Saturday, April 19, 2014

Mainframe Big Data

Mainframes are reliable and highly automated, often running for years with virtually no human intervention. Mainframe analyst Josh Krischer tells a story about an Eastern European airline that ran its core systems on an IBM mainframe for five years without ever touching the machine after its mainframe IT guy retired.

However, that data often stays locked in the mainframe because sorting and transforming it to perform complex data analytic has been expensive and robs the core applications of CPU cycles. Still, around 85% of corporate systems are running under Mainframe.

The good news is that Big Data technologies are making it easier and less costly to export that data. One option is to use JCL batch workloads to move the data to Hadoop, where it can be processed, combined with other appropriate data and, for instance, moved to a NoSQL database to support forward-looking analysis to support business decisions. The challenge is the lack of well established native connectivity between mainframes and Hadoop.

Saturday, April 12, 2014

BigData Tech Gain

Recent funding in Hadoop vendors underscores how venture capitalists see big bucks in managing Big Data. Last month, Hadoop providers Cloudera Inc., Hortonworks Inc. and Platfora Inc. received a collective $1 billion from investors convinced that they are onto something big.

Hadoop is a storage system that ingests large amounts of data from servers and breaks it into manageable chunks. Programmers structure the data, move it into a relational database, and study it with an analytical application. Companies supplement their relational databases with Hadoop because it organizes, or processes, data faster and more cheaply, running on a series of commodity servers. Hadoop is also better at processing text, photos, images than relational databases, which store data in tables and rows. And Hadoop’s architecture allows developers to collect information and figure out what to do with it later; relational systems require developers to carefully design and store data with a scheme planned in advance.

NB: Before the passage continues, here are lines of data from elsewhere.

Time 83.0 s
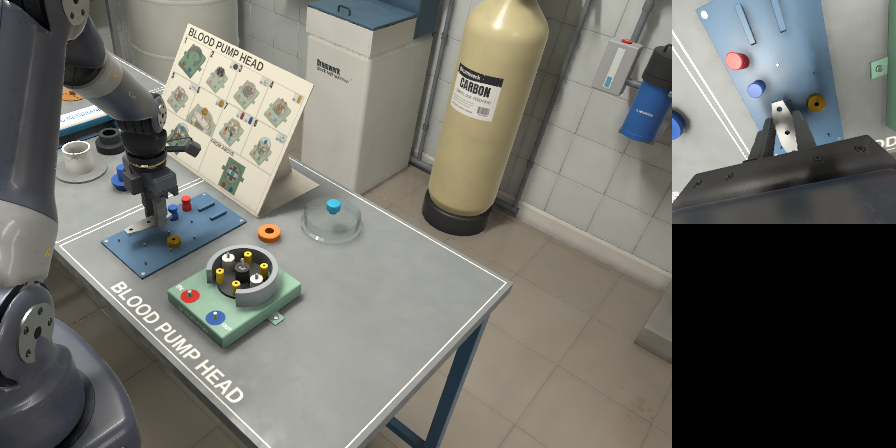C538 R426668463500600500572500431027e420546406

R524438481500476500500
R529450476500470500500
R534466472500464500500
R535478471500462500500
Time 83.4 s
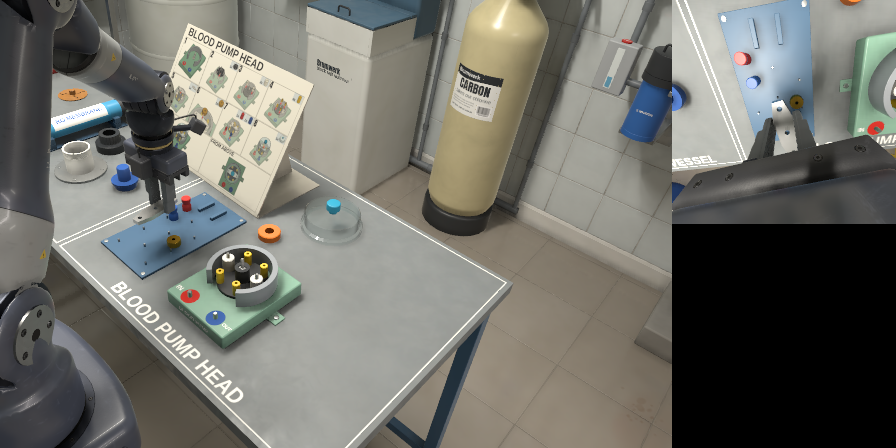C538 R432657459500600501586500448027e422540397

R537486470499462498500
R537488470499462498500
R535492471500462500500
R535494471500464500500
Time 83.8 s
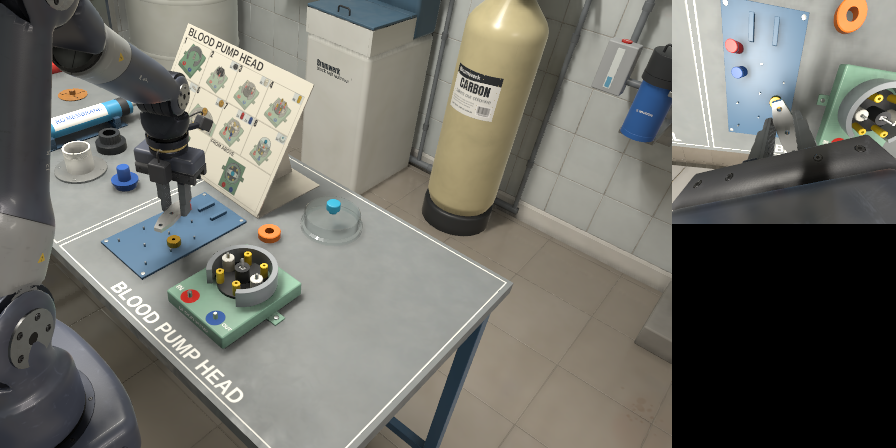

Stay tuned to the emerging technology trend-Big Data.

Saturday, April 5, 2014

LucidWorks Solr

Solr is based on Apache's own Lucene project and adds many options not found in the original that ought to appeal to those building next-generation data-driven apps -- for example, support for geospatial search.

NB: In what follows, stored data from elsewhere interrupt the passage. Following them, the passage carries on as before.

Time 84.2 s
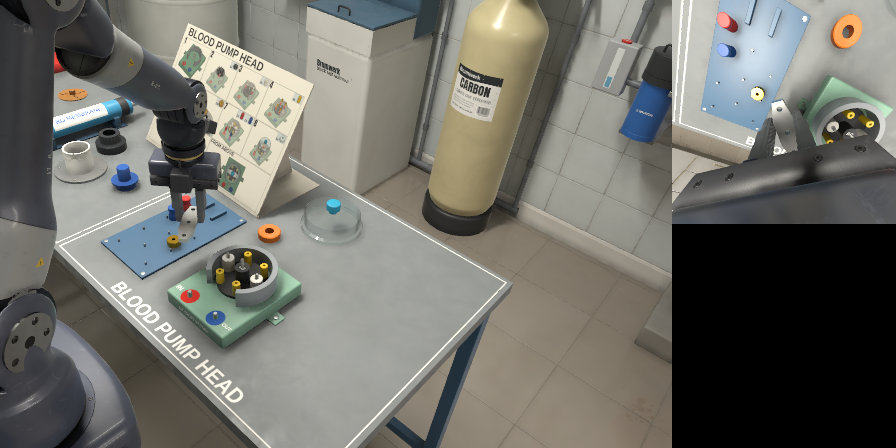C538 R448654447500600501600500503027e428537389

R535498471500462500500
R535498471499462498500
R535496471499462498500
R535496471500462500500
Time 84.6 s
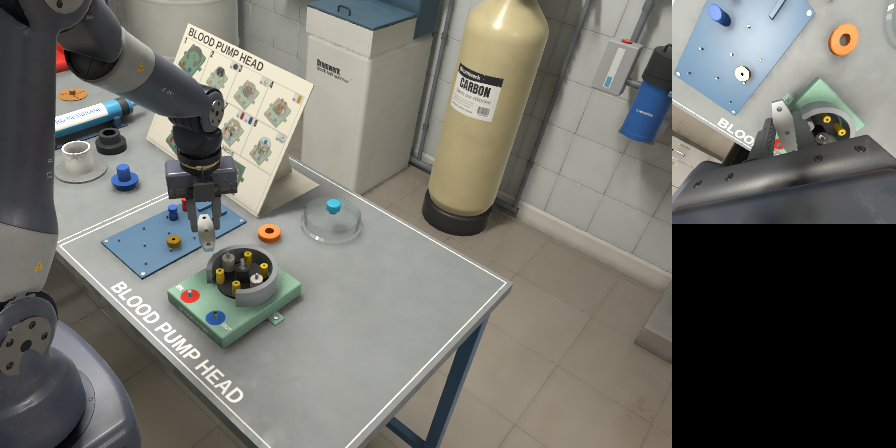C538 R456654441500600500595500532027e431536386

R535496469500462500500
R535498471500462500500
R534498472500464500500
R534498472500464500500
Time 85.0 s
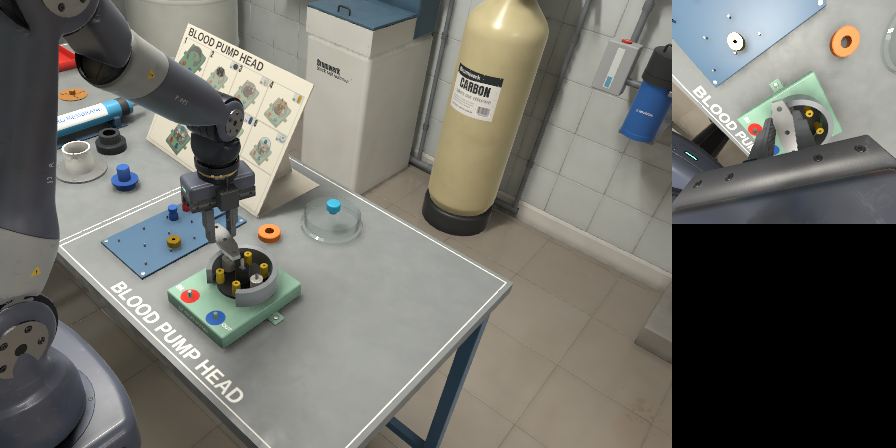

The end-user advantages of Solr, lie in how it makes a broader variety of Hadoop searches possible for both less technical and more technical users. Queries can be constructed in natural language ways or through more precise key/value pairs. Another implication of Solr being able to return search results across a Hadoop cluster is that more data can be kept in Hadoop and not pretransformed for the sake of analytics. This means not having to anticipate the questions [to ask] before you load the data.

Solr will be rolled into HDP via a multistep process. The first phase involves making Solr available for customers on June 1 within a sandbox. After that, Solr will be integrated directly into the next release of HDP, although no release schedule for that has been announced yet. Later on, Hortonworks plans to do some work on hooking up Solr to Ambari, the management and monitoring component for Hadoop, for easier control of indexing speeds and alerting, among other aspects.

LucidWorks has also produced a version of Solr that's meant to join the ever-growing parade of open source or lower-priced products designed to steal some of Splunk's log-search thunder.